The Macron government is far more fearful of a movement of the working class than it is of a fascistic coup d’état. That is why it is determined to cover up the significance of the generals’ letter. Moreover, the fascist letter largely bases itself on the anti-Muslim campaign waged by the Macron administration. Its argument denouncing the supposed danger of a Muslim “separatist” movement in France mirrors the thrust of Macron’s “anti-separatist” law, which is directed against the more than five million Muslims in France.
Amid the pandemic, Macron’s anti-Muslim campaign is aimed at dividing the working class and diverting attention from its homicidal policy of permitting the virus to spread throughout the population unchecked, in order to prevent any restriction on corporate profit-making.

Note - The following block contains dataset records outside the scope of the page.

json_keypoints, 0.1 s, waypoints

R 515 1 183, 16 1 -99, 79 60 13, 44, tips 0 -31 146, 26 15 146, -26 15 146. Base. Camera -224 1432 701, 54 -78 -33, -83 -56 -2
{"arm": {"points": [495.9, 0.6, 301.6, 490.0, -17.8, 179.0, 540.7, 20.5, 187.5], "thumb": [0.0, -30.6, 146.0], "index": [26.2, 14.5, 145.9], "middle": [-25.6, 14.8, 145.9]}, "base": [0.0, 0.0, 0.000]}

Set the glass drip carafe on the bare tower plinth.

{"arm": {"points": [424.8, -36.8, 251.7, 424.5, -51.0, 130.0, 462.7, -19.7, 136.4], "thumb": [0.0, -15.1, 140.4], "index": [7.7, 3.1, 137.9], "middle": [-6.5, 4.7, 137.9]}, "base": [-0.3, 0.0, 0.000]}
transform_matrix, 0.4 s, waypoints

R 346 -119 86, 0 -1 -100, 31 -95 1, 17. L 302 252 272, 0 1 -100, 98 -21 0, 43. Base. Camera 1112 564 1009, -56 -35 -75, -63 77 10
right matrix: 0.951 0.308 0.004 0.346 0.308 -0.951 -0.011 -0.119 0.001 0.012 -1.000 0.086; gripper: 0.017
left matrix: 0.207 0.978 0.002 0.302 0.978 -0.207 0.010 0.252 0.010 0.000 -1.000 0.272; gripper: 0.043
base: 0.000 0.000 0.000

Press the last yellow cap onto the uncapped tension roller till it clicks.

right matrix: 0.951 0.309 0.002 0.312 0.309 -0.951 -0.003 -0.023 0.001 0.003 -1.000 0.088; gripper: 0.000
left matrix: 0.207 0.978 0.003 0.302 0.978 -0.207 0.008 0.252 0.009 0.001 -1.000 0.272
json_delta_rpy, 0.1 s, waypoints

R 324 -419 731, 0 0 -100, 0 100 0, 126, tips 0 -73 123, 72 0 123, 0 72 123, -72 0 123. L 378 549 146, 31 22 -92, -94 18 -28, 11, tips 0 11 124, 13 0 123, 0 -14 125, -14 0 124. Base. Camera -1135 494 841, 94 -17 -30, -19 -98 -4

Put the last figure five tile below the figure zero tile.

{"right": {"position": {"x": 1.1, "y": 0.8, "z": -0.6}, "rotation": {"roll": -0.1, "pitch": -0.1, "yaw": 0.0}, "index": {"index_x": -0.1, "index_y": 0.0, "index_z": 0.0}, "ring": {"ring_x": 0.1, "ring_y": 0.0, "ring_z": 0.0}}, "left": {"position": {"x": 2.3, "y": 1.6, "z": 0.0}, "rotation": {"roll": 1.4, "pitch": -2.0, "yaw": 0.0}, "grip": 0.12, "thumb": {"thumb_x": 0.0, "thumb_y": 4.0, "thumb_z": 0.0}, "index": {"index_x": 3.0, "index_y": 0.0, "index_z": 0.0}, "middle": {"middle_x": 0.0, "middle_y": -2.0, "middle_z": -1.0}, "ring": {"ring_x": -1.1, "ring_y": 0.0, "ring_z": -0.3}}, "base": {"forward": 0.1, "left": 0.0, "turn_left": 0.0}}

Macron himself is rapidly moving to build up the forces of a police state. The government recently passed its “global security” law, which opens up the possibility of criminally persecuting civilians who film and publish acts of police brutality. Throughout 2018, riot police used tear gas, stun grenades, rubber bullets and attack dogs to repress the “yellow vest” protests against social inequality. Macron himself infamously hailed the wartime fascist dictator Pétain as a “great soldier.”
There is no progressive faction of the political establishment opposed to the turn toward dictatorship. Capitalist democracy, riven by historically unprecedented levels of social inequality, is breaking down around the world. In the United States, former President Trump sought to launch a coup d’état on January 6 and overturn the results of the presidential elections. In Spain, retired generals openly call for a military government and the massacre of “26 million” left-wing voters and their families.